Khoo hopes that Tune Protect will be able to offer such experiences to their policyholders in the future.

Keeping to the theme, Khoo also adds that she seeks to expand the scope of Tune Protect’s travel reinsurance business into other retail lifestyle segments, as well as make available its insurance technology (insurtech) globally.

“At the group level, the business has always been on a reinsurance basis. As a reinsurer, we are able to penetrate into the different countries that AirAsia flies to — by the way, we have access to about 65 countries now. Basically, we talk to insurers in respective countries and that insurer fronts policies and insures it back to Tune Protect under the group.

“Tune Protect is registered in Labuan so we can do cross-border insurance. That’s the business model, to each country we visit, we make deals instead of setting up our own insurance company.

“Whenever we set up this arrangement, we are bringing the technology to power the service. It is like hiring an enabler to run the reinsurance business.

“But I realise that we not only have an enabler but we have a gem in the form of insurance technology — it is an asset. Not many insurance companies have this capability but because of the sheer nature of the business that we do at AirAsia and the Tune Group, which are driven by technology that enables hassle-free processes, we have developed it in-house instead of outsourcing it to other vendors,” she says.

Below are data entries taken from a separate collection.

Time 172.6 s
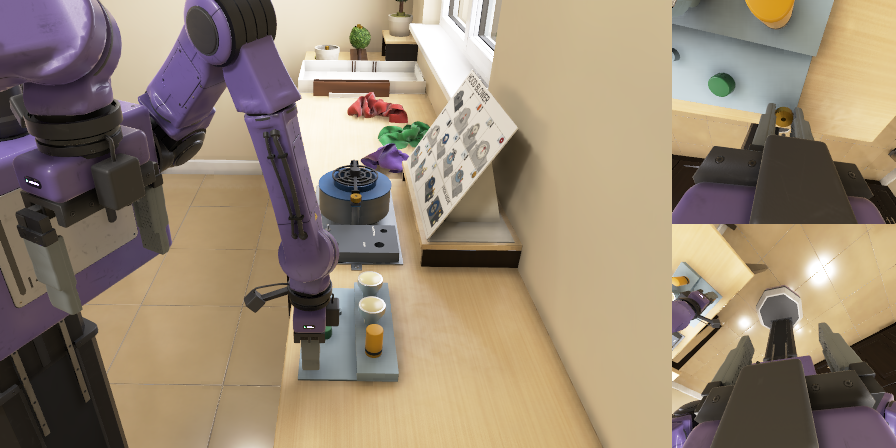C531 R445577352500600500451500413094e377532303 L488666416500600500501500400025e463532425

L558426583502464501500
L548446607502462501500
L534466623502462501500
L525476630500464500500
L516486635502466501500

As such Khoo says she felt that their insuretech capability could be used to forge strategic tie-ups with underwriters from various potential countries.

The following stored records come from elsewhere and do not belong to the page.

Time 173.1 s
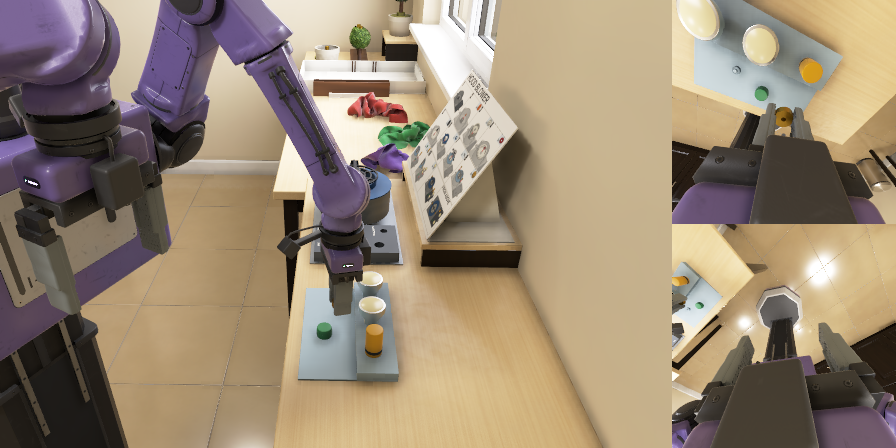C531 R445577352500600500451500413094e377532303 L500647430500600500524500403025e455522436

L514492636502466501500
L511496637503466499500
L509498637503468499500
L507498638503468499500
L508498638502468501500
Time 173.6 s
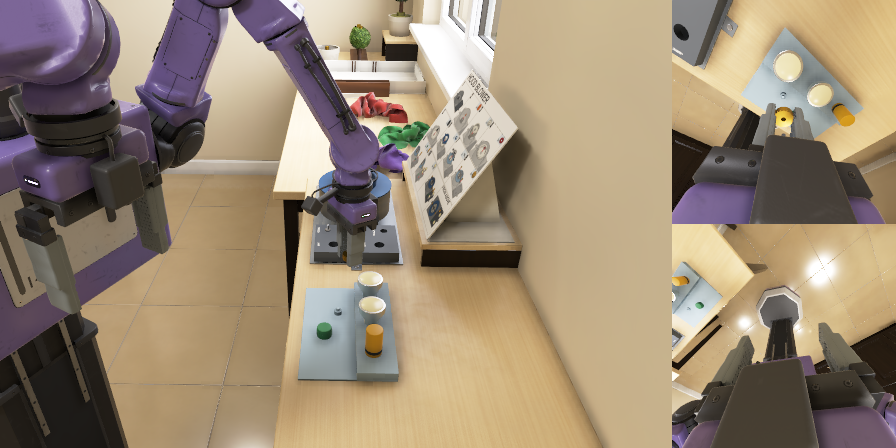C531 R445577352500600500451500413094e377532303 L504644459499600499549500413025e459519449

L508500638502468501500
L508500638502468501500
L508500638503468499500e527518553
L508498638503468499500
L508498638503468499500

“We felt that instead of using our technology just as an enabler, we could add it as one of the products on our shelves, which means now we have the opportunity to monetise our insuretech platform.

“By doing this we will be able to go beyond just airlines, beyond travel insurance and beyond conventional insurance,” she adds.

For starters, Tune Protect is focusing on marketing insurtech solutions, primarily into the Indonesian, Indochina and Middle Eastern markets.

Tune Protect has already signed a memorandum of agreement with PT Asuransi Buana Independent and the Association of Indonesian Tours and Travel Agencies (ASITA) East Java to give the latter exclusive rights to provide digital travel protection for ASITA East Java.

In doing so, Tune Protect hopes to achieve 42 million policies by 2022, which translates into an average of 14 million policies a year. It currently has 28,000 policies a day.

“Ultimately, this venture will be developed as a revenue stream of its own,” Khoo says.

She adds that Tune Protect will be rolling policies to cover for foreign workers and small and medium enterprises (SMEs).

“These are packages that covers the employees and their factory, for example, from incidents like accidents or fire.

“We find that SMEs might have insurances but it’s in bits and pieces. That’s why we are coming up with packages that provide one-stop solutions,” she says.

While they are working on these products in house, Khoo says she is constantly on the lookout for external partnerships.

“Every week, I meet startups founders to keep myself up to date on these things and see how we can turn what they have to offer into products, instead of just focusing on the run-of-the-mill fire and motor policies,” she adds.

It is this exposure and the ability to explore new frontiers that became the reason why Khoo joined Tune Protect.

“I took up this job because I want to do something different, and this is an organisation that allows you do that. If we never try new things, general insurance will be the same thing forever,” Khoo says.